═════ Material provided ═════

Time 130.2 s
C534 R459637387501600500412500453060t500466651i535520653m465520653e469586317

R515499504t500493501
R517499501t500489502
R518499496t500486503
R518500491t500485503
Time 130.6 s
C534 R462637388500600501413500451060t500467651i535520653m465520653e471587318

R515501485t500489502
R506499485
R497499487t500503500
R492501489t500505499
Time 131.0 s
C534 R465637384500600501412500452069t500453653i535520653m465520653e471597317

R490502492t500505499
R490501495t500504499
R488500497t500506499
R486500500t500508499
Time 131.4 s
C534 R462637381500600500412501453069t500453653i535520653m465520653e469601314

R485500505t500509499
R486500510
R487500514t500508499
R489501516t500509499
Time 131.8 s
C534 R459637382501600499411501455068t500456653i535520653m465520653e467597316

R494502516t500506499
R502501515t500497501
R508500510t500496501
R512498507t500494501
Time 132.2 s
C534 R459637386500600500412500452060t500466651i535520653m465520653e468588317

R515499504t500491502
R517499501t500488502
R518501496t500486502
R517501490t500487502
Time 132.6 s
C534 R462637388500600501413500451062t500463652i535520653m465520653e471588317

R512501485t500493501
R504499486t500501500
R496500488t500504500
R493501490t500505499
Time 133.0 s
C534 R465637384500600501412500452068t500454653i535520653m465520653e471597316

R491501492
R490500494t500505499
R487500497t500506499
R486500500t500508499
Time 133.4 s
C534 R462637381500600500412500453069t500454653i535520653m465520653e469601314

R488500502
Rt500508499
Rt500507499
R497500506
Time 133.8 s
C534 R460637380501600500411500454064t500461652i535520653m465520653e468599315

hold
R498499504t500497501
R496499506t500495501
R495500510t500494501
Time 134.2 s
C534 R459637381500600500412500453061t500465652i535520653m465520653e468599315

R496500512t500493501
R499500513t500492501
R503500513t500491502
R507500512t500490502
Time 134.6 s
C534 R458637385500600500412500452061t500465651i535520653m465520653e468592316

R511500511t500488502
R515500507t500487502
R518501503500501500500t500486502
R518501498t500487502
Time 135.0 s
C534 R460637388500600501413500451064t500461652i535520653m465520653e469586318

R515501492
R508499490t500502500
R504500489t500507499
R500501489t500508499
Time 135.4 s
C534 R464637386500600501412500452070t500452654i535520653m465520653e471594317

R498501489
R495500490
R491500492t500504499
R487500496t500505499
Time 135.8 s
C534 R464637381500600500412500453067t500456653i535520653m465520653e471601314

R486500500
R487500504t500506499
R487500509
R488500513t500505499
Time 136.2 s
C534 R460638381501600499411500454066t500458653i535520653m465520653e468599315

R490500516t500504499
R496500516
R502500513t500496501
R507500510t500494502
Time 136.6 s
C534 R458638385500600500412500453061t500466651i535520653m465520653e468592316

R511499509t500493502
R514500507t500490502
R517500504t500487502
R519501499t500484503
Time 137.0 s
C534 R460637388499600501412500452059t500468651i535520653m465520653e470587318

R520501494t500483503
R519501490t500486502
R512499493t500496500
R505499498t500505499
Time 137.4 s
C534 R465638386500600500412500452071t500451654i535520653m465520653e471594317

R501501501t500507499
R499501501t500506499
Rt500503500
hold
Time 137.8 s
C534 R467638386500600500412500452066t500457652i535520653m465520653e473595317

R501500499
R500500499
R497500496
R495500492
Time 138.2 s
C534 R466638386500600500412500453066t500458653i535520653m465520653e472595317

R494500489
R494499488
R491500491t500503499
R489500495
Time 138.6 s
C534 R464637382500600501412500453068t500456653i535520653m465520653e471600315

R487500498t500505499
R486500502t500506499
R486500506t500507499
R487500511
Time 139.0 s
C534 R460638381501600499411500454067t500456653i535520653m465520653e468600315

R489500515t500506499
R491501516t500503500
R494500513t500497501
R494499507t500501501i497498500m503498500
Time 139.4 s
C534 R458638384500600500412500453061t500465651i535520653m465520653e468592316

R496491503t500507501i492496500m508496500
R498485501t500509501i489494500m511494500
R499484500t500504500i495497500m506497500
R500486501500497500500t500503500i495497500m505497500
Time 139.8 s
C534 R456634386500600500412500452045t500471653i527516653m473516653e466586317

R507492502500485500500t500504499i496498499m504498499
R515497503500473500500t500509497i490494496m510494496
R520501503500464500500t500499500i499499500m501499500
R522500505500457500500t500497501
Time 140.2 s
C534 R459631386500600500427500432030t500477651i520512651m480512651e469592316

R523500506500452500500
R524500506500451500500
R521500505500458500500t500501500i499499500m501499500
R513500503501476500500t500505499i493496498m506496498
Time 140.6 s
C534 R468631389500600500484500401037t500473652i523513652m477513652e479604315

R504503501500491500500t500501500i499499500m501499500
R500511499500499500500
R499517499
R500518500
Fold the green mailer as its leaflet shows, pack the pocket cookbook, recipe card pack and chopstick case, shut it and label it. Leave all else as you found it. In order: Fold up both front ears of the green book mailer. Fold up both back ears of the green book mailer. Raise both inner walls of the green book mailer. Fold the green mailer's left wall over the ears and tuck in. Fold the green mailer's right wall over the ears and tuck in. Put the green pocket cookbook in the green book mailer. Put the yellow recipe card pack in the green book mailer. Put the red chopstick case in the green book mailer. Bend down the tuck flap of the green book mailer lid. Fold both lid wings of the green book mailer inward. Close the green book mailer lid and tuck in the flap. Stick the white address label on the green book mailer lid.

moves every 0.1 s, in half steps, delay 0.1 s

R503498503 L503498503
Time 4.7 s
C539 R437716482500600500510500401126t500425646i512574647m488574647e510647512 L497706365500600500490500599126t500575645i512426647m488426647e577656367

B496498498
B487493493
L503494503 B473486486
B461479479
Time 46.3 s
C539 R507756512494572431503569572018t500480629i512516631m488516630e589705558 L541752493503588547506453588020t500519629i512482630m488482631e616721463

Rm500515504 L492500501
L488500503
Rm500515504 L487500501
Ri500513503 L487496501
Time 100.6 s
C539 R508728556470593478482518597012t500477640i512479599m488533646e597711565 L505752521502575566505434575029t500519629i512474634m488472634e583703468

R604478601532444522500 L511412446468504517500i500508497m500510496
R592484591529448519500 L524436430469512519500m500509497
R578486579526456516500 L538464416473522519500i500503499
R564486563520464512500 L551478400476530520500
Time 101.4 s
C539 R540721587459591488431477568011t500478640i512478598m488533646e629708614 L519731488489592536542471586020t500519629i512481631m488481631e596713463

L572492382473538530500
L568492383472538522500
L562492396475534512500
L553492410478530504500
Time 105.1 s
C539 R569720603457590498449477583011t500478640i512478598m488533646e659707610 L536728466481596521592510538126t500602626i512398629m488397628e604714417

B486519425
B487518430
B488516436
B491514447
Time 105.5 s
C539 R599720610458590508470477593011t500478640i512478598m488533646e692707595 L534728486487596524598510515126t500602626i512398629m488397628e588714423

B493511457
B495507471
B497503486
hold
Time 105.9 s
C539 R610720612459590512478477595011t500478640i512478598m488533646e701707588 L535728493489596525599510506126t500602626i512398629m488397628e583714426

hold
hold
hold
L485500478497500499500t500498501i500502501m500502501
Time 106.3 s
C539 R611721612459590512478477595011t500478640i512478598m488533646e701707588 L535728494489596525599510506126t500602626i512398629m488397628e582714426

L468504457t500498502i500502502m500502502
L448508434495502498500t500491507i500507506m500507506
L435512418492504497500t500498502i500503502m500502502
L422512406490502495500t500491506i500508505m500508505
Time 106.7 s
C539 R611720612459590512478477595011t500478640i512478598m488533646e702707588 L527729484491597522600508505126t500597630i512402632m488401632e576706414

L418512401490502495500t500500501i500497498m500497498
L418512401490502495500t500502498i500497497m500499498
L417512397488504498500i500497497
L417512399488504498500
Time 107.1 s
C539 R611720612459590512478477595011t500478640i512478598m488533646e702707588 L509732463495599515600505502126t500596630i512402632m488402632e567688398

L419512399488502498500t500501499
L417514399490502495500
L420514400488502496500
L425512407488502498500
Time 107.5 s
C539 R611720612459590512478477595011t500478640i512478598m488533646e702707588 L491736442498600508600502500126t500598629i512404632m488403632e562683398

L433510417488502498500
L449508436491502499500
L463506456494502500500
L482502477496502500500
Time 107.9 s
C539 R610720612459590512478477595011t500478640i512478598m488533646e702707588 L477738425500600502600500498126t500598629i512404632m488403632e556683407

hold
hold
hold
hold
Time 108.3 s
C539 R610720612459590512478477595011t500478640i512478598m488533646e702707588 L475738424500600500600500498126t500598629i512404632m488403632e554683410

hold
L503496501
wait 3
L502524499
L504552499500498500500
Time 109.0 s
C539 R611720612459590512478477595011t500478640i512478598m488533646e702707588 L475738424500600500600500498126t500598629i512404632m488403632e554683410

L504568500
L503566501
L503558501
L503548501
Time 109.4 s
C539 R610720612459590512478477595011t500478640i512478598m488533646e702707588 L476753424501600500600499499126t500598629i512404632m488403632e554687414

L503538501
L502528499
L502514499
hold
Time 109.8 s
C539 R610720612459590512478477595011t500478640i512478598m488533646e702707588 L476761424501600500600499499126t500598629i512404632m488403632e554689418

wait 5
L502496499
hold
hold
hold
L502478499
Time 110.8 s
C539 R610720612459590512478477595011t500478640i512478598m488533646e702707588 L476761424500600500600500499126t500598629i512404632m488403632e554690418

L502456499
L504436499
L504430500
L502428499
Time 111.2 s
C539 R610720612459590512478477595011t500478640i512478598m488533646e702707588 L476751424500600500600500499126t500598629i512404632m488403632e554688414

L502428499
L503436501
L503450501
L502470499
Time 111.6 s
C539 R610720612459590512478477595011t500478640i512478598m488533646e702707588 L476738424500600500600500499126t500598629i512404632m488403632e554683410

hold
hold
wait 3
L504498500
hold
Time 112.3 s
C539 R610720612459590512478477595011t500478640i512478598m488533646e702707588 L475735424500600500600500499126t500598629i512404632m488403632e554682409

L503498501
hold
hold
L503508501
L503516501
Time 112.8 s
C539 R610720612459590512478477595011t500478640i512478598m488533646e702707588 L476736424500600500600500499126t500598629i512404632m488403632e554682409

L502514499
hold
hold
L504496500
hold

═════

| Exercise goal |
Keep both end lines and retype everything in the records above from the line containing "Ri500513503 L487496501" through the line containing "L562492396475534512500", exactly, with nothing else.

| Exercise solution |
Ri500513503 L487496501
Time 100.6 s
C539 R508728556470593478482518597012t500477640i512479599m488533646e597711565 L505752521502575566505434575029t500519629i512474634m488472634e583703468

R604478601532444522500 L511412446468504517500i500508497m500510496
R592484591529448519500 L524436430469512519500m500509497
R578486579526456516500 L538464416473522519500i500503499
R564486563520464512500 L551478400476530520500
Time 101.4 s
C539 R540721587459591488431477568011t500478640i512478598m488533646e629708614 L519731488489592536542471586020t500519629i512481631m488481631e596713463

L572492382473538530500
L568492383472538522500
L562492396475534512500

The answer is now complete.